- From: Boris Zbarsky <bzbarsky@MIT.EDU>
- Date: Tue, 10 Dec 2013 12:45:16 -0500
- To: whatwg@lists.whatwg.org
On 12/10/13 11:11 AM, Peter Cashin wrote: > The HTML5 spec says that an ambiguous ampersand (e.g. &something; undefined) is not allowed in element content Right, that's an authoring requirement. > and in section on HTML parsing, that this should throw a parse error. There is no throwing of parse errors in the HTML spec. I assume you're looking at the "anything else" case of http://www.whatwg.org/specs/web-apps/current-work/multipage/tokenization.html#consume-a-character-reference ? This says, for the case you're looking at: If no match can be made, then no characters are consumed, and nothing is returned. In this case, if the characters after the U+0026 AMPERSAND character (&) consist of a sequence of one or more alphanumeric ASCII characters followed by a U+003B SEMICOLON character (;), then this is a parse error. And if you follow the link to "parse error" it's http://www.whatwg.org/specs/web-apps/current-work/multipage/parsing.html#parse-error and basically has to do with validators needing to report them and UAs being allowed (but not required) to stop parsing here if they really want. If they do NOT want to abort on the error (which is the common case, btw), the spec defines how they press on. And the way they press on is by returning nothing from the "consume a character reference" algorithm. What that does depends on the caller, but in the case you're talking about that's presumably http://www.whatwg.org/specs/web-apps/current-work/multipage/tokenization.html#character-reference-in-data-state and what it will do if nothing is returned is emit the '&' and move on to the next character. So basically treats the '&' as not special in any way in this case, leading to the behavior you observe in browsers. > Is the specification intended to have compliant HTML agents stop parsing ambiguous ampersands?
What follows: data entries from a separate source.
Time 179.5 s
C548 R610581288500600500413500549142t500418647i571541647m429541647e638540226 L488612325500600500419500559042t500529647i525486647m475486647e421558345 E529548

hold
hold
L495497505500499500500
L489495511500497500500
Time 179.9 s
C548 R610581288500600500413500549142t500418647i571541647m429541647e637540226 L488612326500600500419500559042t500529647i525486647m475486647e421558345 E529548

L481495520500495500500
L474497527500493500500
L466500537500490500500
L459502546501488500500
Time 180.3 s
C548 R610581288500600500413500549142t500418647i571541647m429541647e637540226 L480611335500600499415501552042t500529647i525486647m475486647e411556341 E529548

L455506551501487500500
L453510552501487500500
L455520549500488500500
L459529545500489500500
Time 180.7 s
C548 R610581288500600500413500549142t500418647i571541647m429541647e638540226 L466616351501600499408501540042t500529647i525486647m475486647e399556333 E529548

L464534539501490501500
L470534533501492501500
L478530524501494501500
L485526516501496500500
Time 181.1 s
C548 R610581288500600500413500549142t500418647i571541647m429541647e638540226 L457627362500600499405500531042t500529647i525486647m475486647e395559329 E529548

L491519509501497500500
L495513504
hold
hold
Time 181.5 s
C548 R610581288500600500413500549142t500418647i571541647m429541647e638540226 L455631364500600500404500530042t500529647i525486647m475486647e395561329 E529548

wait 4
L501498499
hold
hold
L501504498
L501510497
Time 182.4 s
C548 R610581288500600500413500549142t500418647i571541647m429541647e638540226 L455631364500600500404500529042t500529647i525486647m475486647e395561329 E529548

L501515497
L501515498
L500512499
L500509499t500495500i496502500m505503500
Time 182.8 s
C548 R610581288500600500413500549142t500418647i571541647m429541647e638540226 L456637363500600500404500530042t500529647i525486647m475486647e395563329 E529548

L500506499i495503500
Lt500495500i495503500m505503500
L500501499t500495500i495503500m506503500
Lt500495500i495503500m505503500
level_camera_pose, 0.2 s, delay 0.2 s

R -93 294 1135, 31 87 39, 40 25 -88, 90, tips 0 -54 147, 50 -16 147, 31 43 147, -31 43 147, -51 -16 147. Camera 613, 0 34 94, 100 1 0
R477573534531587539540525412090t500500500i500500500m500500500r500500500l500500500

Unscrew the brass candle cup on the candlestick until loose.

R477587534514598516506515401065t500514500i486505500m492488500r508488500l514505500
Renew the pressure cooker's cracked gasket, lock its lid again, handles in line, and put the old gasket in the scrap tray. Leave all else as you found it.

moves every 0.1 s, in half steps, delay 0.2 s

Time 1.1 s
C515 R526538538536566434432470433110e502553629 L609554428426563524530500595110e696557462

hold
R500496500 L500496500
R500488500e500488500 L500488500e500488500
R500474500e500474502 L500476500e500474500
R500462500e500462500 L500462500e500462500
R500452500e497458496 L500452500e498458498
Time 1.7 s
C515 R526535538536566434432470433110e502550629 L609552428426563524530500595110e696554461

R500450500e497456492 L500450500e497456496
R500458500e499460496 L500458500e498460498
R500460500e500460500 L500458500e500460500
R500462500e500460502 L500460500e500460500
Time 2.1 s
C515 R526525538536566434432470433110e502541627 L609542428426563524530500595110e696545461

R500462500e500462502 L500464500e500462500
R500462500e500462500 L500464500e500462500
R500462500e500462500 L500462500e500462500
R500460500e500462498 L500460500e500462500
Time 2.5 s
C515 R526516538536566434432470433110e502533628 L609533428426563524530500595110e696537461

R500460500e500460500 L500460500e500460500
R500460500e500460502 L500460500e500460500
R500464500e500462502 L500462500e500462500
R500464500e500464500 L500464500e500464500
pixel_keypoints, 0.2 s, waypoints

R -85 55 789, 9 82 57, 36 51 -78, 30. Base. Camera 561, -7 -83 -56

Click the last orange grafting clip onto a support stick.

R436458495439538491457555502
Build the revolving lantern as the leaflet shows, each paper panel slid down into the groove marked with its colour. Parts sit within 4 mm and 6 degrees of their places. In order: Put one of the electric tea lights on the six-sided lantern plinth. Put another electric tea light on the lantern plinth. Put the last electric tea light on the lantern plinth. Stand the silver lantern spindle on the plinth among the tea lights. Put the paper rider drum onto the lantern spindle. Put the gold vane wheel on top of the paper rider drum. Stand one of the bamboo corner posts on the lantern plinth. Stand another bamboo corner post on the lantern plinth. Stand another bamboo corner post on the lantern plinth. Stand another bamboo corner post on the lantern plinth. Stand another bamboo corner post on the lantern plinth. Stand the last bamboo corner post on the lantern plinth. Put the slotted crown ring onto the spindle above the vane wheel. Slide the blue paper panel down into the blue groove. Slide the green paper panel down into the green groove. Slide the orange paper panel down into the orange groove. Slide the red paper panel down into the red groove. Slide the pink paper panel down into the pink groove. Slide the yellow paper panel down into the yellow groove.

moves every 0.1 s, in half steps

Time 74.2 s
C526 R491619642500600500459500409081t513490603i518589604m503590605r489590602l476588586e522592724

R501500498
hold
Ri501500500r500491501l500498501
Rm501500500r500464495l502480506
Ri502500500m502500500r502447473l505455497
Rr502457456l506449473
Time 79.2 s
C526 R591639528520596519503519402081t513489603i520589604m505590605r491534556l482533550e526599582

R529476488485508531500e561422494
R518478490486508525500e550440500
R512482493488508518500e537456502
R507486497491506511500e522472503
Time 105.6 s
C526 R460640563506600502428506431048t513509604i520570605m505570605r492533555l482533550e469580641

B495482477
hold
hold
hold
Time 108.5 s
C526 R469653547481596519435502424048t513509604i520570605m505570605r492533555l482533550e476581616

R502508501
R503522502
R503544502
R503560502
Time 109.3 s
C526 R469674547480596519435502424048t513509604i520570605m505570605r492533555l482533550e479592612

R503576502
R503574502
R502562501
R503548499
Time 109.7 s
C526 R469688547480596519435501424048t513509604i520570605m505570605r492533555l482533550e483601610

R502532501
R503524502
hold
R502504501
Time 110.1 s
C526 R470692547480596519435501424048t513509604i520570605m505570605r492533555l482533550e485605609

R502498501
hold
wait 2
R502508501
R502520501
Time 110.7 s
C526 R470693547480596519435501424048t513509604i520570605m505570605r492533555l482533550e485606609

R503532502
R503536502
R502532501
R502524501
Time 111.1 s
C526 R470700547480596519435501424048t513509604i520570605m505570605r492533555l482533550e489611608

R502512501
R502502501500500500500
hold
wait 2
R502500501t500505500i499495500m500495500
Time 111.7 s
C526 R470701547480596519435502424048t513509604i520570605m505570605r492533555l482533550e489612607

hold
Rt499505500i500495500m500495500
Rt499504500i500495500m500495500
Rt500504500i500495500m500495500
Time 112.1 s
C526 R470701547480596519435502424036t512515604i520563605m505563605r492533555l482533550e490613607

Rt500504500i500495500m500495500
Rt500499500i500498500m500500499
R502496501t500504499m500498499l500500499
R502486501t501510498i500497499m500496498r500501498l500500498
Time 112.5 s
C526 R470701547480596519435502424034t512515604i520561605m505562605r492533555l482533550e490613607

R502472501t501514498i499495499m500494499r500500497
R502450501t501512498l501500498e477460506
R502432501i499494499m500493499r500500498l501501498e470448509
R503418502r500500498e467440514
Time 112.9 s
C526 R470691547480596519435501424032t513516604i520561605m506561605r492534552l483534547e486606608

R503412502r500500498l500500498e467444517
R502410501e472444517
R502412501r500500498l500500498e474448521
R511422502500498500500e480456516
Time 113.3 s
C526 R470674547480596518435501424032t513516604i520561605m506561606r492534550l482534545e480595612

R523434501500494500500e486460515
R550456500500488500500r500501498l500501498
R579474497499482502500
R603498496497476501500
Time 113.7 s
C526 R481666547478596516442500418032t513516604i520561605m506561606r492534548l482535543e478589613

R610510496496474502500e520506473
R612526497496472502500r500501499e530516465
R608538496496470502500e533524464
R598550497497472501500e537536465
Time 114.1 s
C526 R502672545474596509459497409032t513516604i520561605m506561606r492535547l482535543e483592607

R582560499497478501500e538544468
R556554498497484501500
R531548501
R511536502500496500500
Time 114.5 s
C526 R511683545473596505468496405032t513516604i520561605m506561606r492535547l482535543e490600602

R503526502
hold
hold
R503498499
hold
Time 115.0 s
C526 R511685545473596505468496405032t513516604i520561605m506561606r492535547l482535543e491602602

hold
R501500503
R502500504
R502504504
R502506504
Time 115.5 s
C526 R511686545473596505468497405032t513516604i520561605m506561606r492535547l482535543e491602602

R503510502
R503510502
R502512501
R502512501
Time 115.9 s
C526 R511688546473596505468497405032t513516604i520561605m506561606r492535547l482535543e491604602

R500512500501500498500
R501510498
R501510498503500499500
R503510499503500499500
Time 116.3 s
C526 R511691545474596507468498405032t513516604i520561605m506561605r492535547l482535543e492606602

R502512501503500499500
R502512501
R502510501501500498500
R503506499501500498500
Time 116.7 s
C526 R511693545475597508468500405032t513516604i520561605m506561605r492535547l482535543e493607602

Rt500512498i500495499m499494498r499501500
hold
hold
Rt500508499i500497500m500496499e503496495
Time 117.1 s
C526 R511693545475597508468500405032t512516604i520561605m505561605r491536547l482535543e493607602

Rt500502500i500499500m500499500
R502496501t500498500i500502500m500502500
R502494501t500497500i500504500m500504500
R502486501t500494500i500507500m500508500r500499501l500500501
Compliant HTML agents are allowed to do so, I guess, per the technical rules about parse errors, just like for any other parse error. But I expect that this is at least partly for conformance classes other than "browsers"; all browsers press on through parse errors in HTML. Maybe the allowed behavior for parse errors should be made conditional on conformance class... -Boris
Received on Tuesday, 10 December 2013 17:45:44 UTC